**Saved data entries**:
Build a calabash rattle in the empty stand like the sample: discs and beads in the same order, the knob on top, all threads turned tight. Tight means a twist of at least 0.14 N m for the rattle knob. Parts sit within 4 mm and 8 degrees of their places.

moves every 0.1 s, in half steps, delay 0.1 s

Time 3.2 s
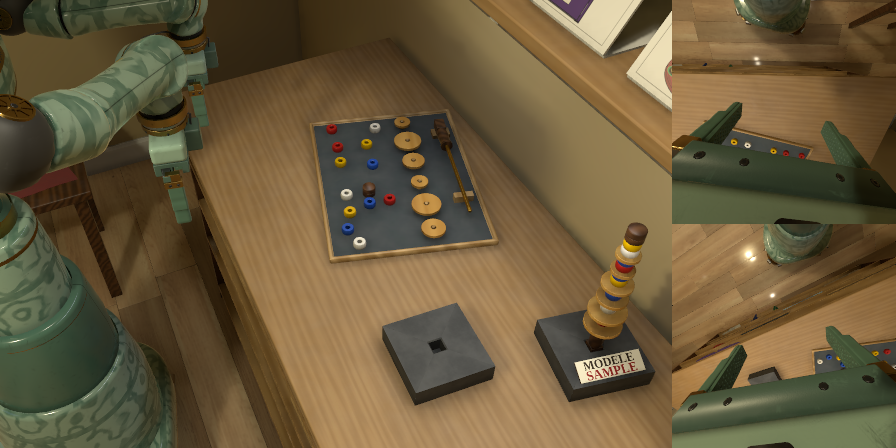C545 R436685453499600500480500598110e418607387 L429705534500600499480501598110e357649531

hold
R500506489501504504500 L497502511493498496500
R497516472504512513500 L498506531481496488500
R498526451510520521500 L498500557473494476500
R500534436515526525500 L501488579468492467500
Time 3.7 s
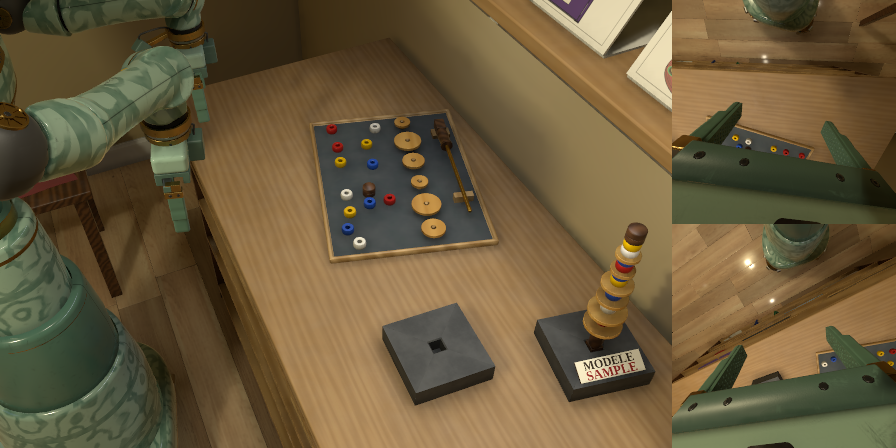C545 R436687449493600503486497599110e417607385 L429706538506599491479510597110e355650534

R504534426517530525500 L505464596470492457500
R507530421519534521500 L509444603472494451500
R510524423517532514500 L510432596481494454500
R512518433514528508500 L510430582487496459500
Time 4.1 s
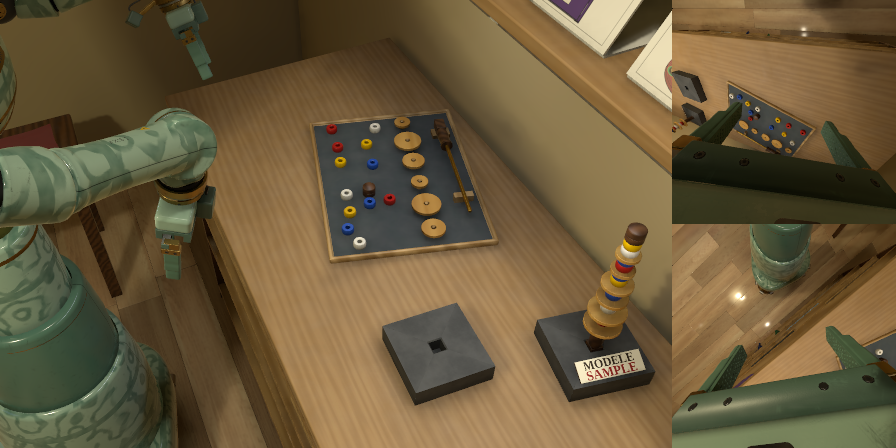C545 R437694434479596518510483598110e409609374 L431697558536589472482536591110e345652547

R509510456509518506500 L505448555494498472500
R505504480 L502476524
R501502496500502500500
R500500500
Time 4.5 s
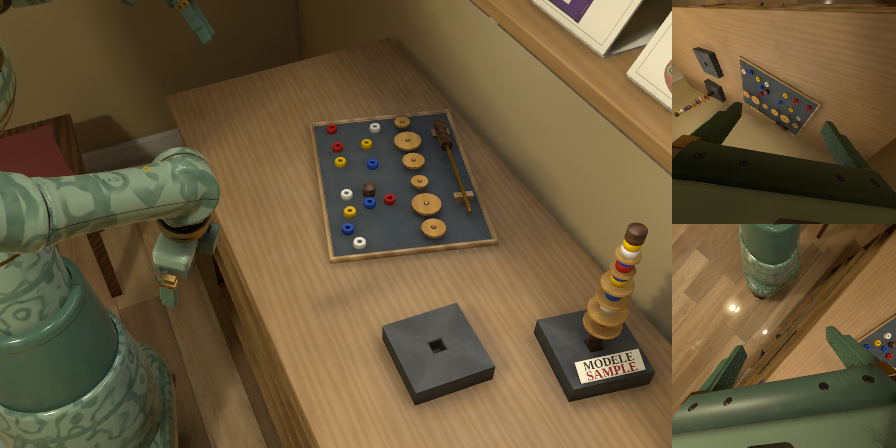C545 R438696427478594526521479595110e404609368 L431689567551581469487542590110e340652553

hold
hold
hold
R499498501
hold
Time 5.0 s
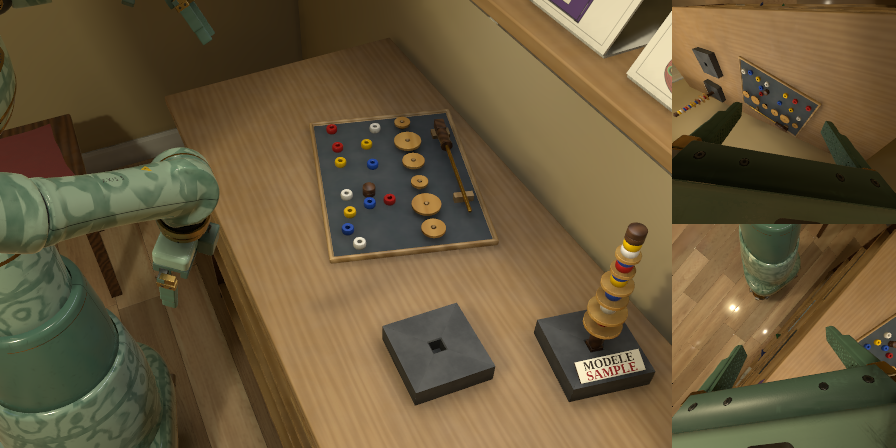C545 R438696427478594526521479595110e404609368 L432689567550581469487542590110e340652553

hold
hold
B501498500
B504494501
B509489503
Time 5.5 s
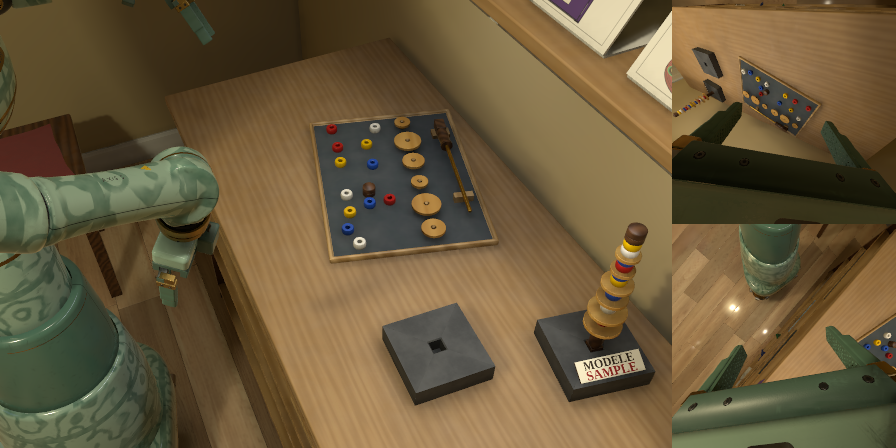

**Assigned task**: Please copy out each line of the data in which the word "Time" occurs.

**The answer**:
Time 3.2 s
Time 3.7 s
Time 4.1 s
Time 4.5 s
Time 5.0 s
Time 5.5 s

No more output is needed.